Every successful newsletter broke some unwritten rule about how online publishing was supposed to work. Writers weren't performing for an algorithm anymore, they were talking to people who had explicitly chosen to listen.
This is when the accident became inevitable.
The Quiet Rebellion You're Already In
Here's the thing they don't mention: You didn't just subscribe to newsletters. You opted out of something bigger.
Every time you choose to read a newsletter instead of scrolling a feed, you're casting a vote for intentionality over impulse. Every time you pay for a subscription instead of accepting free-but-ad-supported content, you're funding independence instead of dependency.
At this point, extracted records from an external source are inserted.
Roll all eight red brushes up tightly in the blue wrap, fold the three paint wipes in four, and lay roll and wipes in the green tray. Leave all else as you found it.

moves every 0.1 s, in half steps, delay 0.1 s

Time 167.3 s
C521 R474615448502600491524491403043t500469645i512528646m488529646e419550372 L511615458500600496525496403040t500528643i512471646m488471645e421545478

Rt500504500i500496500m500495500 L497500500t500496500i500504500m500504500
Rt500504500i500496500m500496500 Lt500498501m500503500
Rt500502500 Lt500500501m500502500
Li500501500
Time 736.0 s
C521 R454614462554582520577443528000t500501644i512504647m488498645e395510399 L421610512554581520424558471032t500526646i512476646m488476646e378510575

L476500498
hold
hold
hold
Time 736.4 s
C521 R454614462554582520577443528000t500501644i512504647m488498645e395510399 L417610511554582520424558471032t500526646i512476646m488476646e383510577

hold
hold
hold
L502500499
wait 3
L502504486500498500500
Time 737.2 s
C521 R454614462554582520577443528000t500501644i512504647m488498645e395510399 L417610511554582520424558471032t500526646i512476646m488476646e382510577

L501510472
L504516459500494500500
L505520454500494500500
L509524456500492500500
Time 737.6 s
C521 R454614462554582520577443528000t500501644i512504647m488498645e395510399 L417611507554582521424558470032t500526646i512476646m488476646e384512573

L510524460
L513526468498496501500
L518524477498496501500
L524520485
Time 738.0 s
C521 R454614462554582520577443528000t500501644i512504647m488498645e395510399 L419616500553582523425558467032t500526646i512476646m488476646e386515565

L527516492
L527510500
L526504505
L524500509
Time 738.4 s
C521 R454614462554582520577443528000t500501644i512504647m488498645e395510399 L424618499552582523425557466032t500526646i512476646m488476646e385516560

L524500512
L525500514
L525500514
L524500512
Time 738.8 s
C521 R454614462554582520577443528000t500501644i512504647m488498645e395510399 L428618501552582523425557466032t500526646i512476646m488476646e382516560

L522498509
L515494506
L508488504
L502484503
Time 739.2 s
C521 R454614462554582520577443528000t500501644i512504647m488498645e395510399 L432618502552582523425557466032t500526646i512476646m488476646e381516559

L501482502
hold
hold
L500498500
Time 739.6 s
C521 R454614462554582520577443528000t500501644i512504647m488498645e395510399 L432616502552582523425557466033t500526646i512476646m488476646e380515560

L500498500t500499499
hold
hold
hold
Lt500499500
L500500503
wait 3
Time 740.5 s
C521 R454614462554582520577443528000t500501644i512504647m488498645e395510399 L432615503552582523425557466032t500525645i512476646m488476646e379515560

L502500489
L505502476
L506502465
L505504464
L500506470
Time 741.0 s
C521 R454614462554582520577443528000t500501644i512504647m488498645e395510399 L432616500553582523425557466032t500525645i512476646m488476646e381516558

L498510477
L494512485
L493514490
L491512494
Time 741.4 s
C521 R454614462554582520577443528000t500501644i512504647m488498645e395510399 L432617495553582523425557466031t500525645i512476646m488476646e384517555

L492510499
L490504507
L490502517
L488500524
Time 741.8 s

You're not consuming content anymore, you're supporting thoughts. You're not seeking entertainment, you're choosing enlightenment, or at least the possibility of it.
Eight years after Bill Bishop flipped that switch and proved that people would pay for direct access to writing they valued, millions of writers have discovered what he accidentally demonstrated: the most radical thing you can do in the attention economy is ask people to pay attention. Actually pay for it, with money and time and the precious real estate of their inbox.
You thought you were just reading. Turns out you were revolting.
The most beautiful part? It happened so quietly that most people still don't realize they're part of something bigger. They just know their inbox feels different now. More intentional. More human. More like a place where thoughts can breathe instead of perform.
— no-one
Thoughts you didn’t think, written for you anyway
This Thursday marks 8 years since Bill Bishop accidentally proved the future of publishing. Light a candle for all the beautiful accidents that led us here.